Berthe a été élevée dans un grand pensionnat jusqu’à dix-huit ans. Il y a trois ans seulement que sa mère tâche de la placer. »
Documents préparatoires de Pot-Bouille, NAF 10321, f° 239-241.
BIOGRAPHIE
La dernière fille des Josserand. Elle garde à vingt et un ans toute une grâce d’enfance, avec les mêmes traits que sa sœur, mais plus fins, éclatants de blancheur. Mine chiffonnée, cheveux châtains dorés de reflets blonds, menacée seulement vers la cinquantaine du masque épais de sa mère ; elle a une grâce hardie et un charme facile de Parisienne, avec quelques talents de musicienne et de peintre qui constituent toute sa dot.
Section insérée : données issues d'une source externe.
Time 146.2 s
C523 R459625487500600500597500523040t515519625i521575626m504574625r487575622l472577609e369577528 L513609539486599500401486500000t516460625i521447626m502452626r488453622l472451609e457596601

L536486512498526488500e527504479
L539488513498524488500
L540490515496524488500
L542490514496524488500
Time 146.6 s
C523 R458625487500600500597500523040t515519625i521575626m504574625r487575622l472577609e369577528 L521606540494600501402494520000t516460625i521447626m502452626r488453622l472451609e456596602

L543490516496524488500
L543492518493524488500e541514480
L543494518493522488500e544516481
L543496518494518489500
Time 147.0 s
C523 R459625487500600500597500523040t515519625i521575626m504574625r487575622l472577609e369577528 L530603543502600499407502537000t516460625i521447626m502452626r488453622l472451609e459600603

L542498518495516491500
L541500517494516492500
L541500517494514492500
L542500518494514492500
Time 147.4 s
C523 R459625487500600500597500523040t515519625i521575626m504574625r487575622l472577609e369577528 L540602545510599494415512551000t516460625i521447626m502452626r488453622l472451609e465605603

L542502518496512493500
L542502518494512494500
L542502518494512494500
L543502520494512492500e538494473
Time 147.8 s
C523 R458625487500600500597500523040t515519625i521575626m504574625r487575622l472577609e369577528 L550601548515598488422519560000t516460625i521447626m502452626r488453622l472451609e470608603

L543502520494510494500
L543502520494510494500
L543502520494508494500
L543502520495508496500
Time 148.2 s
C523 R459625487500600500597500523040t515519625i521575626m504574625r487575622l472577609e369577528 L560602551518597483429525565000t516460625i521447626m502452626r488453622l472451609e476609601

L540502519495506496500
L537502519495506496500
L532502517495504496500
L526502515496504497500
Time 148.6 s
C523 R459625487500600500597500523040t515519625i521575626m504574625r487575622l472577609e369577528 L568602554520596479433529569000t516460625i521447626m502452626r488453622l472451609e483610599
Pour la marier, c’est pendant trois hivers une véritable chasse à l’homme, des garçons de tous poils aux bras de qui on la jette, une offre continue de son corps sur les trottoirs autorisés des salons bourgeois ; puis, ce que les mères enseignent aux filles sans fortune, tout un cours de prostitution décente et permise, les attouchements de la danse, les mains abandonnées derrière une porte, les impudeurs spéculant sur les appétits des niais ; enfin, le mari levé un beau soir, comme un homme est fait par une gueuse, le mari raccroché sous un rideau, excité et tombant au piège, dans la fièvre de son désir.
Stylée ainsi, Berthe a trouvé un époux dans la personne du chétif Auguste Vabre, qu’elle a su habilement compromettre. Et dès le mariage, cette jeune fille poussée dans la serre chaude du faux luxe parisien, corrompue par une éducation de poupée, s’affirme en enfant égoïste et gâcheur qui saccagera l’existence pour en mieux jouir. Se désintéressant du commerce entrepris par son mari, elle vit dans un perpétuel besoin de mouvement, avec le goût des riches toilettes et le dédain du linge qu’on ne voit pas ; elle a vite conquis la carrure de sa mère, dont elle répète les phrases, recommençant pour son compte les querelles qui ont bercé sa jeunesse ; elle éprouve un désir grandissant de liberté et de plaisir, un amour de l’argent, toute cette religion de l’argent dont elle a appris le culte dans la famille. Et, entravée par l’avarice de Vabre, elle fait des dettes, accepte les dons d’Octave Mouret et glisse, sans même y penser, à un adultère sans plaisir, dont elle sera bientôt lasse, car c’est une nature froide, d’un égoïsme rebelle aux tracas de la passion. Elle a subi Octave sans bonheur, le trouvant trop exigeant pour ce qu’il donne et arrivant très vite à faire à son amant l’éternelle querelle d’argent dont elle poursuit son mari. Chassée par celui-ci, puis reprise, restée inconsciente de sa faute, elle a rompu avec Octave, mais elle est au mieux avec le nouvel associé de Vabre, un petit blond très coquet qui la comble de cadeaux.
(Pot-Bouille)
La concurrence du Bonheur des Dames a fini par tuer le magasin de Vabre. Les dépenses de Berthe ont précipité cette débâcle.